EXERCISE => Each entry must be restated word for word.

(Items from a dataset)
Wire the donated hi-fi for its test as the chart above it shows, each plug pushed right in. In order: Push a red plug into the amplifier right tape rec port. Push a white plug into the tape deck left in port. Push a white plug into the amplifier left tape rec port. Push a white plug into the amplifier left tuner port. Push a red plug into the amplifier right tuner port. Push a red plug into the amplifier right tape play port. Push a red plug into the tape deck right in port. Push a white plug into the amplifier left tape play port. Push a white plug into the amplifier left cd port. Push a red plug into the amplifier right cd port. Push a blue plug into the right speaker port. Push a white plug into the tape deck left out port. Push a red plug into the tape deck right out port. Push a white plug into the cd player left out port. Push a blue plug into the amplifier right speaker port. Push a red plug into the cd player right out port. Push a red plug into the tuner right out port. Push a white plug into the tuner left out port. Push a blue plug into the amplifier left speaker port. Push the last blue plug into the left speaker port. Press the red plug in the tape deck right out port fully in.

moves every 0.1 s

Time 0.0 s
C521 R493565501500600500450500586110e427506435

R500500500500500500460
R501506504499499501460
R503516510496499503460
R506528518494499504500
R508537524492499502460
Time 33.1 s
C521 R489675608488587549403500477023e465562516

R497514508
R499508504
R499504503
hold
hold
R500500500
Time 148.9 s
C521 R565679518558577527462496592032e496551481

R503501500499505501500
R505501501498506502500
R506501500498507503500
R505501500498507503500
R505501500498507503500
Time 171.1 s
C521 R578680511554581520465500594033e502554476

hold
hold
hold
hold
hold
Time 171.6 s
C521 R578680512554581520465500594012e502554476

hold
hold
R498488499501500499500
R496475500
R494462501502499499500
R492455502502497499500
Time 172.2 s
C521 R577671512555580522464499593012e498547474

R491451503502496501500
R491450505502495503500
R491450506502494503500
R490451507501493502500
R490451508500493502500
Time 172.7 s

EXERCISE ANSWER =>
Wire the donated hi-fi for its test as the chart above it shows, each plug pushed right in. In order: Push a red plug into the amplifier right tape rec port. Push a white plug into the tape deck left in port. Push a white plug into the amplifier left tape rec port. Push a white plug into the amplifier left tuner port. Push a red plug into the amplifier right tuner port. Push a red plug into the amplifier right tape play port. Push a red plug into the tape deck right in port. Push a white plug into the amplifier left tape play port. Push a white plug into the amplifier left cd port. Push a red plug into the amplifier right cd port. Push a blue plug into the right speaker port. Push a white plug into the tape deck left out port. Push a red plug into the tape deck right out port. Push a white plug into the cd player left out port. Push a blue plug into the amplifier right speaker port. Push a red plug into the cd player right out port. Push a red plug into the tuner right out port. Push a white plug into the tuner left out port. Push a blue plug into the amplifier left speaker port. Push the last blue plug into the left speaker port. Press the red plug in the tape deck right out port fully in.

moves every 0.1 s

Time 0.0 s
C521 R493565501500600500450500586110e427506435

R500500500500500500460
R501506504499499501460
R503516510496499503460
R506528518494499504500
R508537524492499502460
Time 33.1 s
C521 R489675608488587549403500477023e465562516

R497514508
R499508504
R499504503
hold
hold
R500500500
Time 148.9 s
C521 R565679518558577527462496592032e496551481

R503501500499505501500
R505501501498506502500
R506501500498507503500
R505501500498507503500
R505501500498507503500
Time 171.1 s
C521 R578680511554581520465500594033e502554476

hold
hold
hold
hold
hold
Time 171.6 s
C521 R578680512554581520465500594012e502554476

hold
hold
R498488499501500499500
R496475500
R494462501502499499500
R492455502502497499500
Time 172.2 s
C521 R577671512555580522464499593012e498547474

R491451503502496501500
R491450505502495503500
R491450506502494503500
R490451507501493502500
R490451508500493502500
Time 172.7 s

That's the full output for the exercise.